A proposed citywide 10% tax on tobacco sales would yield $11 million annually, according to city financial analyst Patricia Frazier, but it would cause the city to lose $3 million a year in state-collected cigarette taxes now sent to city coffers.
The idea was born during a joint meeting of the City Council and county Board of Supervisors last month to find ways of raising funds to build more jails, Dave Nielson of the city manager’s office said. Councilwoman Abbe Wolfsheimer, a smoker, came up with the proposal for local “sin taxes” on tobacco and liquor as lucrative new sources of revenue.
Two-Thirds Approval Needed
Under state law, cities can’t tax liquor, Frazier said, but they can tax tobacco products. However, there is a catch.
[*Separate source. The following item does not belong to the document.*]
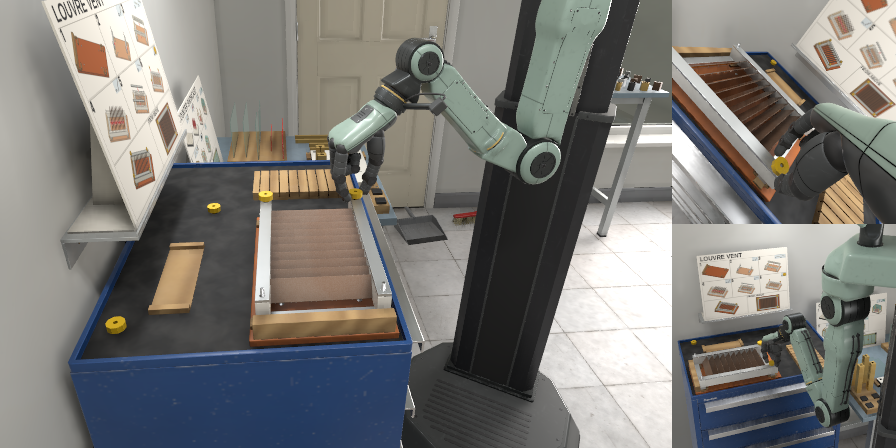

A city cigarette tax would be classified as a “special tax,” which requires a two-thirds vote of approval by the public.
Undaunted by the prospect of a tough campaign for the tax, Councilman Mike Gotch proposed a 100% levy on cigarettes “to fund police, libraries and parks.” A 100% tax, which would raise the average $1.10 price of a pack of cigarettes to $2.20, could yield the city $100 million or more a year.
Councilman Bill Cleator sided with Gotch’s 100% tax proposal, or “anything to discourage people from buying cigarettes.” The money coming to the city, he said, could be used to buy more sculpture for the downtown waterfront or to resurrect the San Diego Symphony Orchestra, Cleator said, tongue in cheek.
Chief Deputy City Atty. Jack Katz tossed a sobering thought into the council Rules Committee discussion: If the city imposed too stiff a tax on cigarettes, smokers would just buy their cigarettes in National City or Chula Vista.
Gotch later scaled down his pipe dream and proposed a 10% tobacco tax levy, which he said would bring in enough money to “buy all the (coastal) wetlands between here and Tijuana.”
Mayor O’Connor Warms to Idea
Mayor Maureen O’Connor was lukewarm at first to the idea of a sin tax, but warmed up at the thought that a cigarette tax would act as a deterrent to smokers and would raise a nice piece of change for the city.
When the committee members quit blowing smoke and began to consider the idea seriously, a 10% tax--”just a half-cent a cigarette,” O’Connor noted--was decided upon as reasonable but not greedy. The money, committee members agreed, would best be used for parks and open space.
Time constraints probably prevent the city from seeking a countywide cigarette tax, Nielson said. Ballot issues for the Nov. 3 election must be approved and submitted by next week.
Even if 67% of San Diego voters approve the tax, another hurdle stands in the way, Frazier advised. Voters also would have to approve a November ballot measure raising the city’s municipal spending limit, imposed four years ago with statewide passage of the Gann Initiative. Otherwise, the city might take in additional millions of dollars but be prevented from using the funds.